Anyway, tomorrow insurance, bank, car registration. Friday is Grasshopper and lesbian bar. Saturday is a show I kind of want to go to and I'm toying with whether or not I'm sad going to it alone. I should spend the time with my kitties probably.
People in Boston should hang out with me (I'm aware I have like 3 people on here who live in Boston and one of them is Danielle) and people who don't live in Boston should come visit me.
don't have my internet working yet but i hopped on my roommate's comp for a few (she gave her permission, of course, but i won't take advantage...)
i've been alternately cranky, happy and productive.
i miss dawn. i miss long island. i've had moments where i say, "what the heck is wrong with me? i need to go back to li right away." i'm worried about dawn. her cysty thingie is bigger than any organ in her abdomen. surgery is a definite. it's just a matter of when. and i'm being stupid and selfish and got upset and kind of mad, sort of at her, that she might not visit me until january. that was my fault, i admit. i just want her to visit. i really miss her.
i found my way to a few places yesterday, making me happy. and i'm a 5 minute walk to davis sq, which is pretty awesome.
trying to take care of tons of things. dmv and insurance stuff is a pain in the ass. i actually have to look up the name of the dude who sold me my car, which is why i even touched peg's computer.
i got lost trying to find the watertown dmv today and drove around harvard sq in circles several times. luckily, danielle picked up her phone and helped. she'll be by later to help with my computer.

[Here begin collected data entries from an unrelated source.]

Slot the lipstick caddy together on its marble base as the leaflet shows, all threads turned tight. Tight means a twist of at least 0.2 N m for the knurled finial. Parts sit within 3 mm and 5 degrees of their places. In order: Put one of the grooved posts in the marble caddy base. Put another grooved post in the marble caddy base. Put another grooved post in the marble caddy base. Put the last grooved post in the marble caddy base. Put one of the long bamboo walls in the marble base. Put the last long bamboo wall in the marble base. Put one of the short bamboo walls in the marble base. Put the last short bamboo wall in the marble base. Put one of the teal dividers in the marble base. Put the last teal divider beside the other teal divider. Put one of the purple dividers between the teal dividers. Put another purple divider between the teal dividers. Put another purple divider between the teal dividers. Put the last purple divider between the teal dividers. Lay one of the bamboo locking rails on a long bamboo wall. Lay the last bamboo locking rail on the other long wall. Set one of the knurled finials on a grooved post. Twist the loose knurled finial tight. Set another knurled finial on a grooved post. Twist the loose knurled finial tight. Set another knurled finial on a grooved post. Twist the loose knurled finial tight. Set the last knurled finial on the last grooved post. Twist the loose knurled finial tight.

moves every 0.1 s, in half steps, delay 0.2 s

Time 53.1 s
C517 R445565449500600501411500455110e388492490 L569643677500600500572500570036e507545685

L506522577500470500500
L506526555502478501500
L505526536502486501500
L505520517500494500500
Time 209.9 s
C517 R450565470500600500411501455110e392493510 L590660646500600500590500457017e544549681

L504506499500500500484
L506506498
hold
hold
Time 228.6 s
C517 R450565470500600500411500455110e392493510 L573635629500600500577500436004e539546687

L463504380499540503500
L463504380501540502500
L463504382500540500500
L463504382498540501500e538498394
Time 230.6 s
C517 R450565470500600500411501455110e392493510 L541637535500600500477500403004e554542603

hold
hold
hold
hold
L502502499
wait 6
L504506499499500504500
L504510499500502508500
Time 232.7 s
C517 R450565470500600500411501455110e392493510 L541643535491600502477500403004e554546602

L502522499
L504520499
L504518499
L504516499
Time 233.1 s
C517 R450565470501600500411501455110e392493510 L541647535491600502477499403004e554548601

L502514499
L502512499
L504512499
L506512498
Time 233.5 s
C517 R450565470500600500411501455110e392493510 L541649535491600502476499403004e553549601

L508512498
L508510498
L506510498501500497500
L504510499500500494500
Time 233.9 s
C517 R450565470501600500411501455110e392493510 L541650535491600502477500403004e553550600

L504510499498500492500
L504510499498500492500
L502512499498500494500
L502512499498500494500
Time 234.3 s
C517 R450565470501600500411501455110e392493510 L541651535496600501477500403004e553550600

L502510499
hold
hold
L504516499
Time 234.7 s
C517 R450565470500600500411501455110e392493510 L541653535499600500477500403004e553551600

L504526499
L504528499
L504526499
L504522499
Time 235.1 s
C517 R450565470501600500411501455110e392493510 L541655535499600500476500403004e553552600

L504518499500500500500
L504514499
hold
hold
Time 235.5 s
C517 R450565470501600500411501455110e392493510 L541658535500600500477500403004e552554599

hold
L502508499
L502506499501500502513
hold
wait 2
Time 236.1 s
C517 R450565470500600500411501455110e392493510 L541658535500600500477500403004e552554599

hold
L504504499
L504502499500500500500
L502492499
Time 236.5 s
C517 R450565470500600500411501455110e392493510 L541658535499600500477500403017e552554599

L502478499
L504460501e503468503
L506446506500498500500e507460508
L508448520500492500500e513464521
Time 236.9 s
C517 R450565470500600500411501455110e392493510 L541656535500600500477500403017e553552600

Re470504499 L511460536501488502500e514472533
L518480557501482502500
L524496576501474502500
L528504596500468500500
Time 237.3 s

oh, and i already locked myself out of my apartment. because i'm awesome.
tonight i'm going to a show down the road. tomorrow will be wholly productive (today was productive as well, i got my license and started with insurance junk) friday is grasshopper and lesbian bar with danielle. then who knows about the weekend.
i have so much to do i haven't even had time to be nervous about my new job...
|Monday, November 5th, 2007|
|more about my love of degrassi
the cw is freaking awesome because every sunday they air two ours of degrassi the next generation. and today it was great because they ran the "jay and silent bob do degrassi" episodes.
today i bought the science of sleep. i loved that movie.
|Thursday, November 1st, 2007|
she's been gone for nearly 3 hours. her phone rang when i called at first. now it's off. i don't know what to think. it's too late to call anyone. though i did already call people way later than i should have. i just want to know she's ok.